Quadratic Residues

Chapter 9 Quadratic Residues

Consider the quadratic congruence

\begin{equation*} ax^2 + bx + c \equiv 0\pmod{p} \end{equation*}

where \(p\) is an odd prime, and \(a \not\equiv 0\pmod{p},\) so \(\gcd(a, p) = 1.\) Since \(p\) is an odd prime, \(\gcd(4a, p) = 1,\) so we can multiply each side by \(4a\) to get

\begin{equation*} 4a(ax^2 + bx + c) \equiv 0\pmod{p}. \end{equation*}

Now

\begin{equation*} 4a(ax^2 + bx + c) = (2ax + b)^2-(b^2-4ac)\equiv 0 \pmod{p} \end{equation*}

so that our congruence can be written

\begin{equation*} (2ax + b)^2 \equiv (b^2-4ac) \pmod{p}. \end{equation*}

So we are interested in congruences of the form

\begin{equation*} x^2 \equiv a\pmod{p}. \end{equation*}

If \(y\) is a solution, then \(p-y\) is also a solution, so the congruence has two solutions or no solutions.

Definition 9.0.1.

Let \(p\) be an odd prime, and \(\gcd(a, p) = 1.\) If the quadratic congruence \(x^2\equiv a\pmod{p}\) has a solution, then \(a\) is called a quadratic residue of \(p.\) If not, then \(a\) is called a quadratic nonresidue of \(p.\)

Example 9.0.2.

Consider \(p = 7.\) Then

\begin{align*} 1^2 \amp \equiv 1 \pmod{7} \hspace{10mm} 2^2 \equiv 4 \pmod{7}\\ 3^2 \amp \equiv 2 \pmod{7} \hspace{10mm} 4^2 \equiv 2 \pmod{7}\\ 5^2 \amp \equiv 4 \pmod{7} \hspace{10mm} 6^2 \equiv 1 \pmod{7} \end{align*}

so that \(1,2,4\) are quadratic residues of \(7,\) and \(3,5,6\) are quadratic nonresidues of \(7.\)

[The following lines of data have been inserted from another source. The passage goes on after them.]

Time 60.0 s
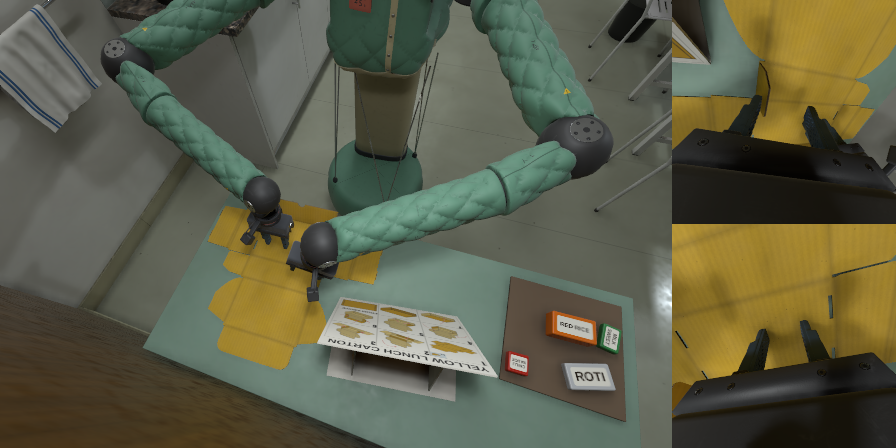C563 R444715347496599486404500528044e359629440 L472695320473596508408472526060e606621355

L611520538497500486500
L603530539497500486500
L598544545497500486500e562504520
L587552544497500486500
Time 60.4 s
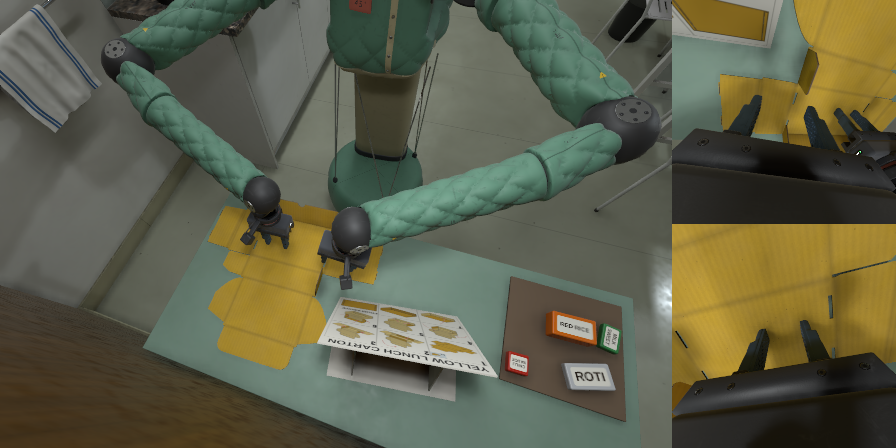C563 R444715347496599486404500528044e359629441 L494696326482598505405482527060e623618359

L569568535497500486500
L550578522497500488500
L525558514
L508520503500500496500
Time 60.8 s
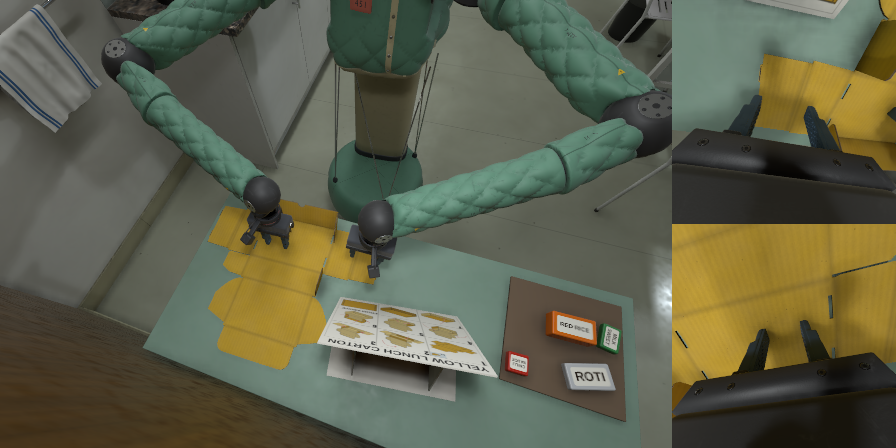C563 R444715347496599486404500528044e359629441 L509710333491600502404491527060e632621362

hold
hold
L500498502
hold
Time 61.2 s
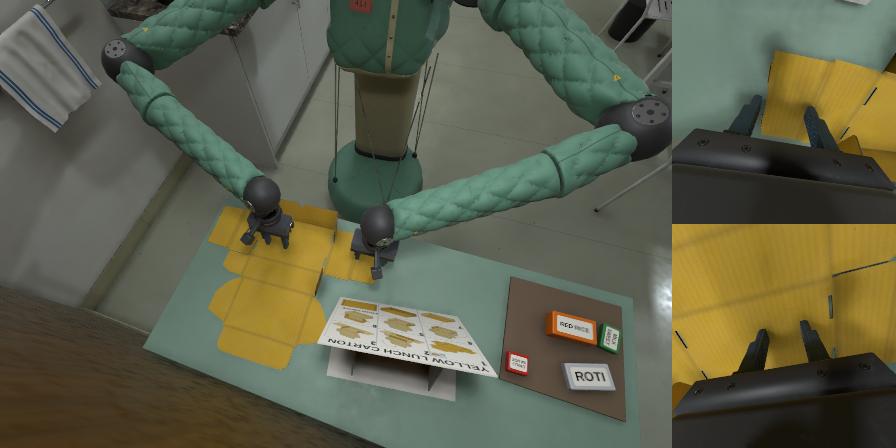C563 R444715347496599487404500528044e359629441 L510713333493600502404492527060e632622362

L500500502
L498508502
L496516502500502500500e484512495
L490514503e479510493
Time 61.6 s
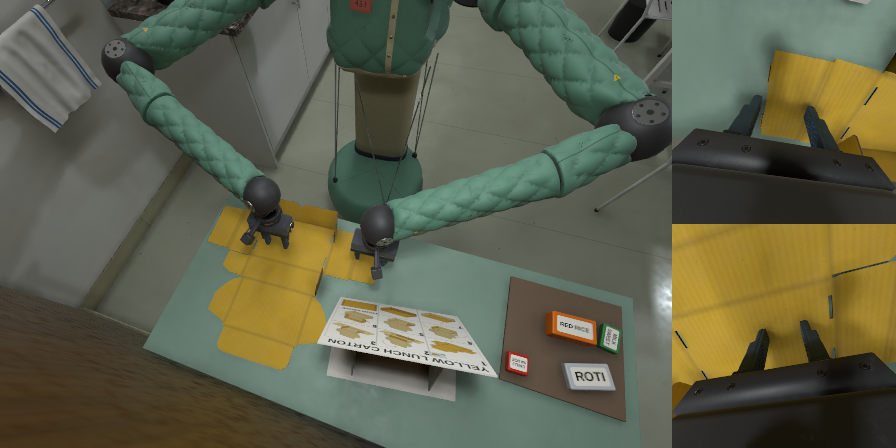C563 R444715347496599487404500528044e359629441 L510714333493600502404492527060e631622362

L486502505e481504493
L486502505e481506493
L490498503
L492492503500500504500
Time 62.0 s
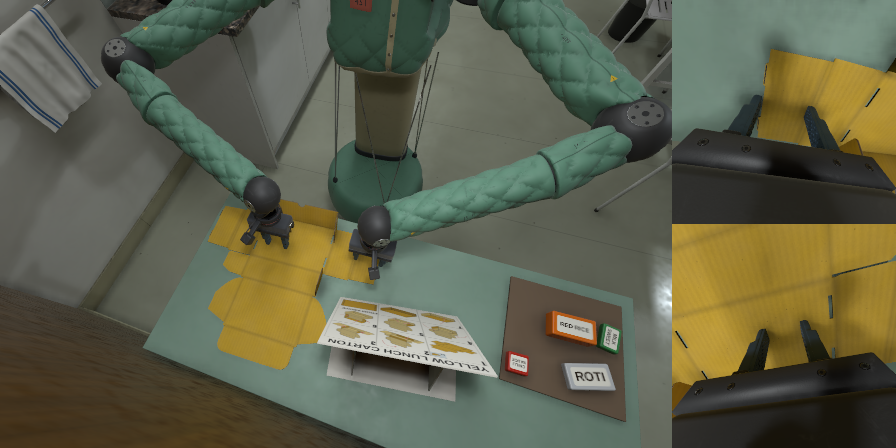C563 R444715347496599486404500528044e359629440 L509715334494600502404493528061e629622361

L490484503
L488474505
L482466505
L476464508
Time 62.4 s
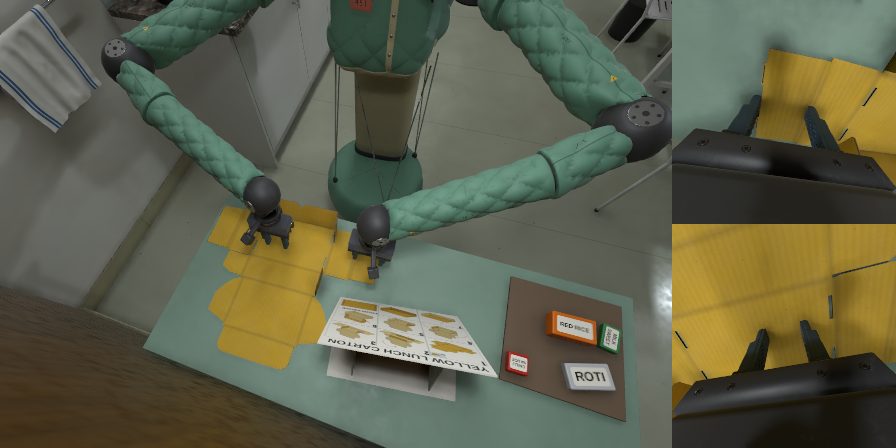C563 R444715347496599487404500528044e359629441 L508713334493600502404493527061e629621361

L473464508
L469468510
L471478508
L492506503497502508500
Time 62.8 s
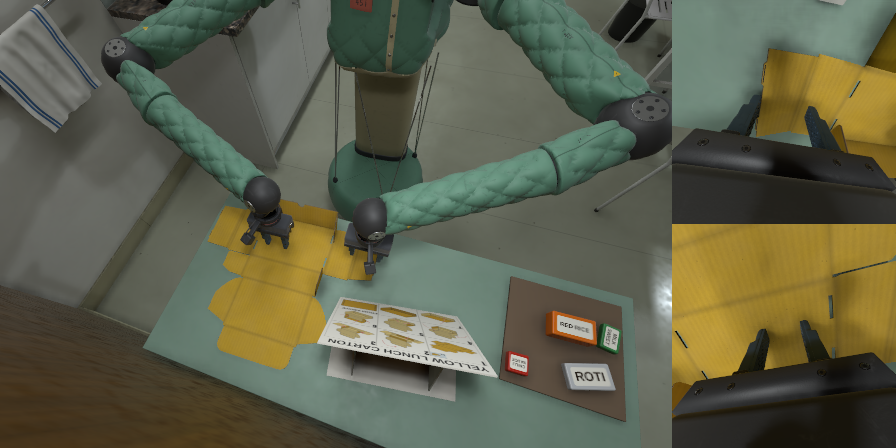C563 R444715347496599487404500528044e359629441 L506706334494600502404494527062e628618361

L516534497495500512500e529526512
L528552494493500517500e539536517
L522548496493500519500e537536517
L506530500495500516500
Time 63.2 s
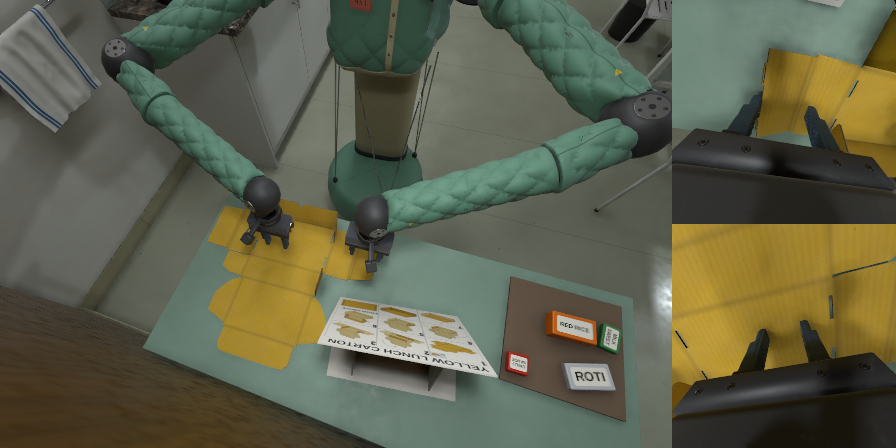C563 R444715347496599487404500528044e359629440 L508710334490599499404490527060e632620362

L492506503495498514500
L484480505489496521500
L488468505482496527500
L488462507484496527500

Theorem 9.0.3. Euler's Criterion.

Let \(p\) be an odd prime and \(\gcd(a, p) =1.\) Then \(a\) is a quadratic residue of \(p\) if and only if \(a^{\frac{(p-1)}{2}} \equiv 1 \pmod{p}.\)

Proof.

Suppose that \(a\) is a quadratic residue of \(p,\) so that \(x^2 \equiv a\pmod{p}\) has a solution, say \(y.\) Since \(\gcd(a, p) = 1,\) we have \(\gcd(y, p) = 1,\) and so using Fermat's Little Theorem we have

\begin{equation*} a^{(p-1)/2}\equiv (y^2)^{(p-1)/2} = y^{p-1} \equiv 1\pmod{p}. \end{equation*}

Conversely suppose that \(a^{(p-1)/2} \equiv 1\pmod{p}\) and let \(r\) be a primitive root of \(p.\) Then \(a \equiv r^k\pmod{p}\) for some \(k\) with \(1\leq k\leq p-1.\) So

\begin{equation*} r^{k(p-1)/2} \equiv a^{(p-1)/2} \equiv 1\pmod{p}. \end{equation*}

But the order of \(r\) must divide \(k(p-1)/2;\) that is, \(p-1\vert k(p- 1)/2,\) so that \(k\) must be even, say \(k = 2n\) for some \(n.\) Thus

\begin{equation*} (r^n)^2 \equiv r^{2n} \equiv r^k \equiv a\pmod{p} \end{equation*}

so that \(r^n\) is a solution to \(x^2 \equiv a\pmod{p}\) and \(a\) is a quadratic residue of \(p.\)

Corollary 9.0.4.

Let \(p\) be an odd prime and \(\gcd(a, p) = 1.\) Then \(a\) is a quadratic residue or nonresidue of \(p\) according to whether

\begin{equation*} a^{\frac{(p-1)}{2}} \equiv 1 \pmod{p} \hspace{5mm} \mathrm{or} \hspace{5mm} a^{\frac{(p-1)}{2}} \equiv -1 \pmod{p}. \end{equation*}

Proof.

Let \(\gcd(a, p) = 1.\) Then by Fermat's Little Theorem we have that

\begin{equation*} a^{p-1}-1 = (a^{(p-1)/2}-1)(a^{(p-1)/2} + 1) \equiv 0\pmod{p}, \end{equation*}

so that either

\begin{equation*} a^{\frac{(p-1)}{2}} \equiv 1 \pmod{p} \hspace{5mm} \mathrm{or} \hspace{5mm} a^{\frac{(p-1)}{2}} \equiv -1 \pmod{p}. \end{equation*}

If the first congruence holds, then \(a\) is a quadratic residue of \(p.\) If the first does not hold, then the second must, and \(a\) is a quadratic nonresidue of \(p.\)

Example 9.0.5.

Consider \(p = 13.\) Now

\begin{equation*} 2^{(13-1)/2} = 2^6 = 64 \equiv 12 \equiv -1\pmod{13}, \end{equation*}

and

\begin{equation*} 3^{(13-1)/2} = 3^6 = (27)^2 \equiv 1\pmod{13}, \end{equation*}

so that \(2\) is a quadratic nonresidue of \(13\) and \(3\) is a quadratic residue of \(13.\)